«Теперь мы уже с вами встречаемся второй раз, – заметил Далай-лама: – наше первое свидание было в Урге около четырех лет тому назад. Когда же и где мы встретимся вновь? Я надеюсь, что вы приедете ко мне в Лхасу, где для вас, путешественника-исследователя, найдется много интересного и поучительного. Приезжайте, я вас прошу, надеюсь, не будете жалеть потраченного времени на такое большое путешествие. Вы объехали много стран, много видели и много написали. Но самое главное еще впереди – я буду ждать вас в Лхасу, а потом вы сделаете не одну, а несколько экскурсий в окрестности, по радиусам от столицы Тибета, где имеются дикие девственные уголки как в отношении природы, так равно и населения. Мне самому, – продолжал Далай-лама, – будет весьма приятно и интересно видеть вас после таких поездок и ознакомиться с вашими съемками, сборами коллекций, фотографическими видами и типами и лично выслушать ваш доклад о путешествии. У меня имеется большое желание перевести на тибетский язык труды по Тибету европейских путешественников. Ваше живое слово мои секретари должны будут занести в первую очередь и тем самым положить начало историко-географическим трудам по Центральному Тибету».
В заключение Далай-лама сказал: «Не торопитесь с отъездом, ибо вам никто не будет указывать в этом отношении и ни от кого другого, как только от вас самих, будет зависеть, выехать раньше или позже на несколько дней. Мы будем видеться ежедневно, мне необходимо о многом поговорить с вами».
Во время наших разговоров мы пили чай, наливаемый из общего большого серебряного чайника. Во всем чувствовалась приятная непринужденность, объяснить которую можно было обоюдным искренним желанием свидеться.
На следующий день я прибыл к Далай-ламе с утра; теперь исчезла всякая официальность: я видел тибетского первосвященника в самой простой, симпатичной обстановке. Мне было разрешено обойти все далайламские помещения, видеть его рабочий кабинет, говорить с его министрами, приближенными.

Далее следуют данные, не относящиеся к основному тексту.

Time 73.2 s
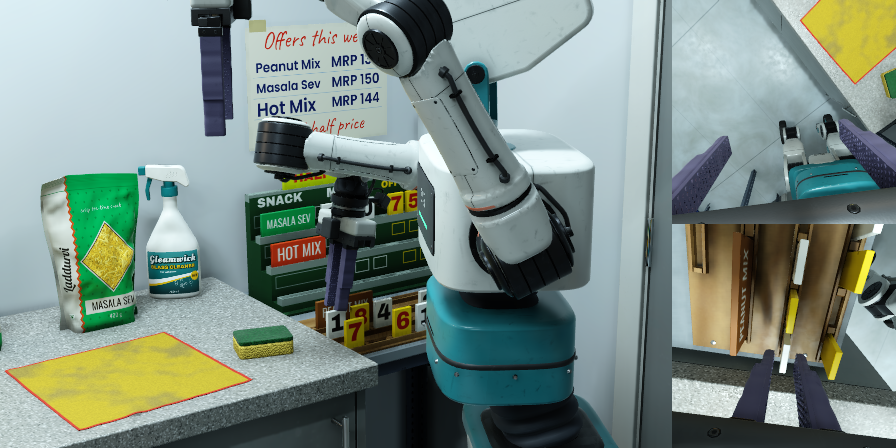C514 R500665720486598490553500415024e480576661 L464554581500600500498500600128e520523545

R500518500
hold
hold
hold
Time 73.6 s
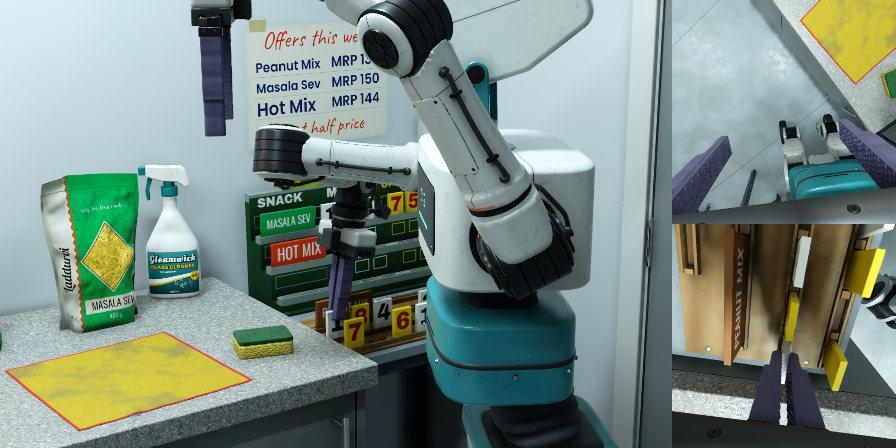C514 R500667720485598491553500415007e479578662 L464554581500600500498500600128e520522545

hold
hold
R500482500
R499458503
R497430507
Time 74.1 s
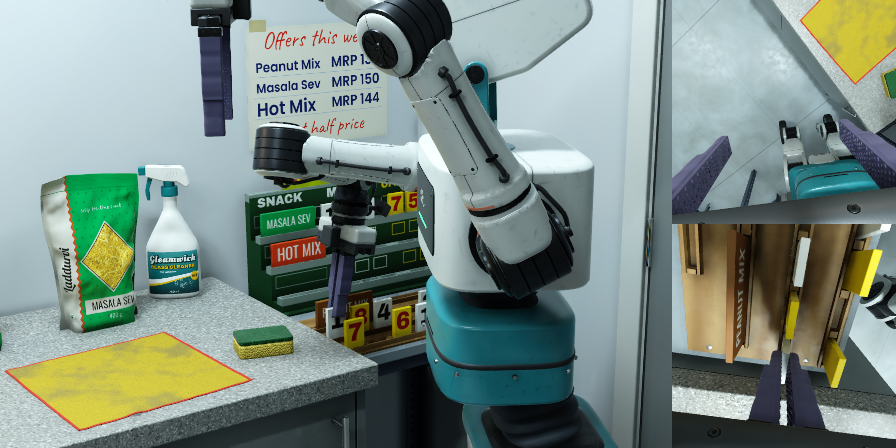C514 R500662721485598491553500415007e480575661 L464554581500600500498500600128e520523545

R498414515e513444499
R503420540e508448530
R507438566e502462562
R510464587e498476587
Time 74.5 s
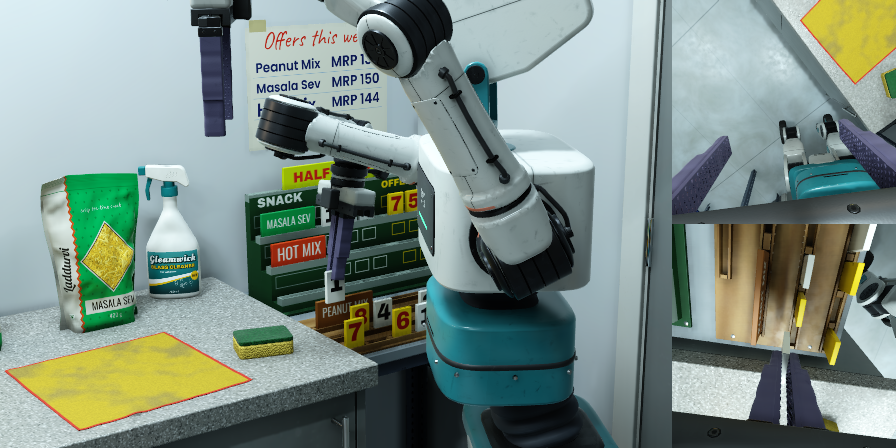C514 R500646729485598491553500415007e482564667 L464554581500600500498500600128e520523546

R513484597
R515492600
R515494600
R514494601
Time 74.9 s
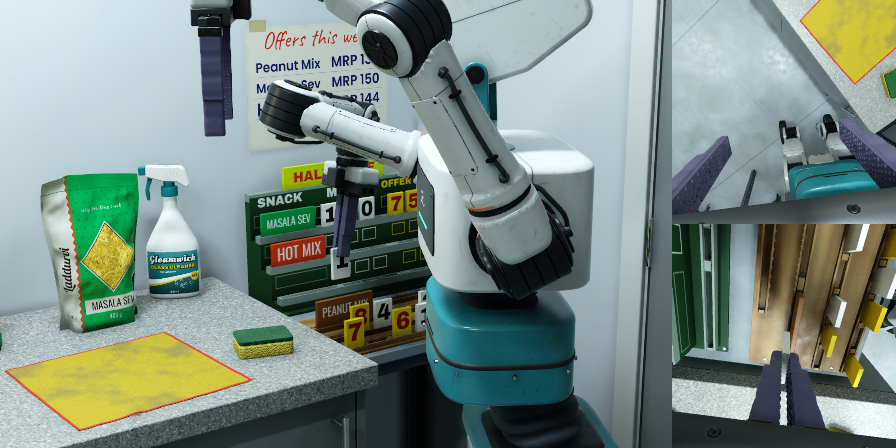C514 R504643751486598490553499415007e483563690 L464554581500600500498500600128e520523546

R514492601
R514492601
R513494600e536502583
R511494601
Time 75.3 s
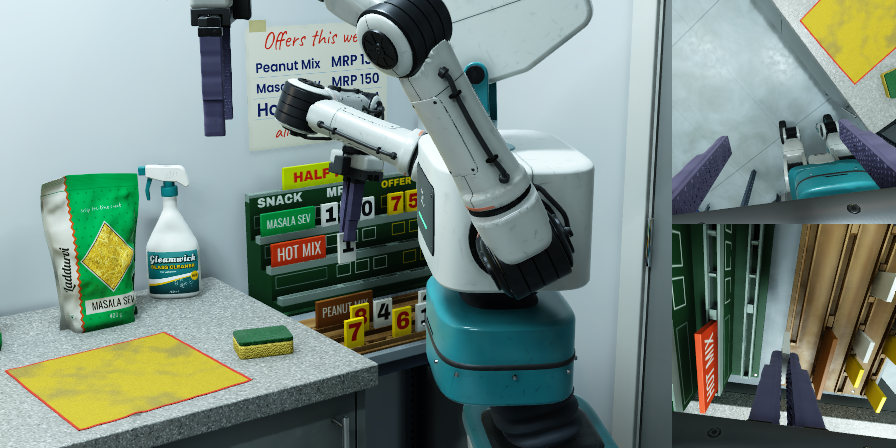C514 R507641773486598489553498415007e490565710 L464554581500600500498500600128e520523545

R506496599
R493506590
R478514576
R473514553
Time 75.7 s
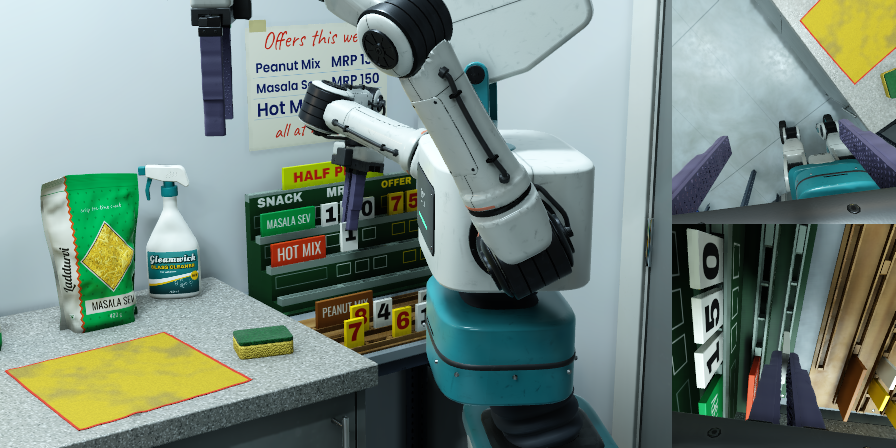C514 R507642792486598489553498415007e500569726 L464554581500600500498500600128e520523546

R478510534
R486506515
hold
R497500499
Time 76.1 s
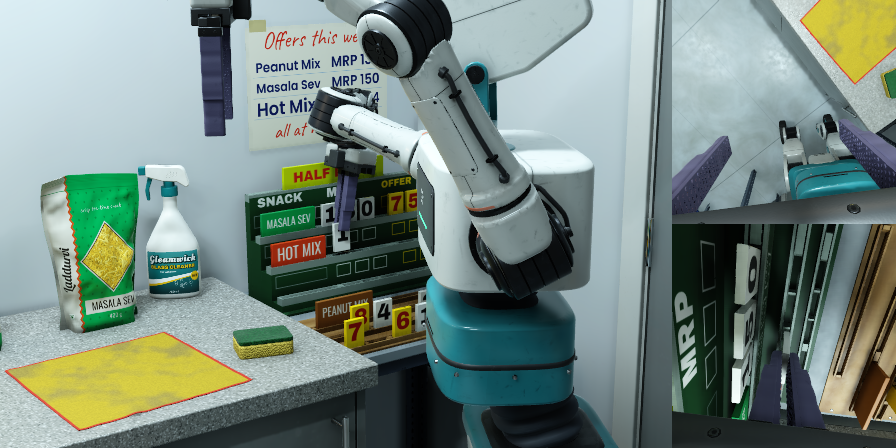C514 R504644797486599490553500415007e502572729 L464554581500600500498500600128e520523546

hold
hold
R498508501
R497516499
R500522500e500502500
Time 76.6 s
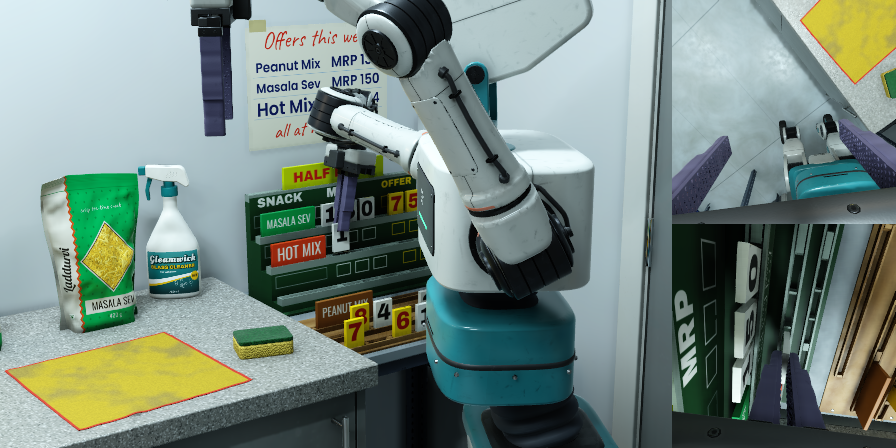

Теперь среди обстановки Далай-ламы то и дело попадались европейские предметы. В одной из комнат висело на стенах до семи всевозможных лучших биноклей, в другой – отмечено почти столько же фотографических аппаратов, состоявших в ведении секретаря Далай-ламы, знакомого нам Намгана.
Далай-лама очень интересовался фотографией вообще и просил меня обучить Намгана разным фотографическим приемам: снимкам, проявлению и печатанию, равно уменью обращаться со всякими большими и малыми, простыми и сложными аппаратами.
После занятий фотографией я обыкновенно беседовал с приближенными Далай-ламы или бывал приглашаем к нему самому, где запросто просиживал подолгу. Как-то раз Далай-лама спросил меня, часто ли я получаю письма из России, когда получил в последний раз и какие в Европе новости. Случайно по приезде в Гумбум я на другой же день имел удовольствие благодаря заботам сининских властей получить ряд писем и газет, в которых самою большою новостью отмечалось мессинское землетрясение, где, между прочим, итальянцы воздавали честь и славу русским морякам, с самозабвением спасавшим несчастных жителей и их имущество. Живое описание подобного стихийного бедствия поразило тибетского владыку.
Беседуя на эту тему, Далай-лама пригласил меня в свою библиотеку и подал мне большой немецкий географический атлас с просьбой указать на нем место катастрофы в Италии. Перелистывая затем атлас, я во многих местах его видел пометки, сделанные чернилами или, точнее, тушью, на тибетском языке. Оказывается, это перевод географических названий. Такой же заметкой снабжено было и место землетрясения в Италии.
Иногда я и мой спутник Намган гуляли в окрестностях Гумбума, поднимаясь на высшие точки и делая всякого рода дополнительные снимки, а затем по возвращении в лаврэн опять возились с проявлением и печатанием. Однажды, просматривая оттиски фотографий, разложенные на террасе, я невольно взглянул вниз на портик храма и увидел как Далай-лама благословлял молящихся. Благословение это заключалось в том, что тибетский первосвященник маленьким молитвенным флажком касался головы тибетцев или монголов, подходивших поочередно. Кстати сказать, по случаю пребывания Далай-ламы в Гумбуме молящихся было великое множество.
Обычно принято, если Далай-лама гуляет у себя по кровле или на террасе, то все служащие, равно все проходящие мимо, не должны останавливаться и глазеть, а стараться как можно скорее незаметным образом скрыться.
Из дома-лаврэна Далай-ламы, царящего над всем монастырем, открывался дивный вид на отдаленные южные цепи гор, откуда по направлению к наблюдателю сбегают лучшие альпийские пастбища для многочисленных здешних стад баранов или другого скота.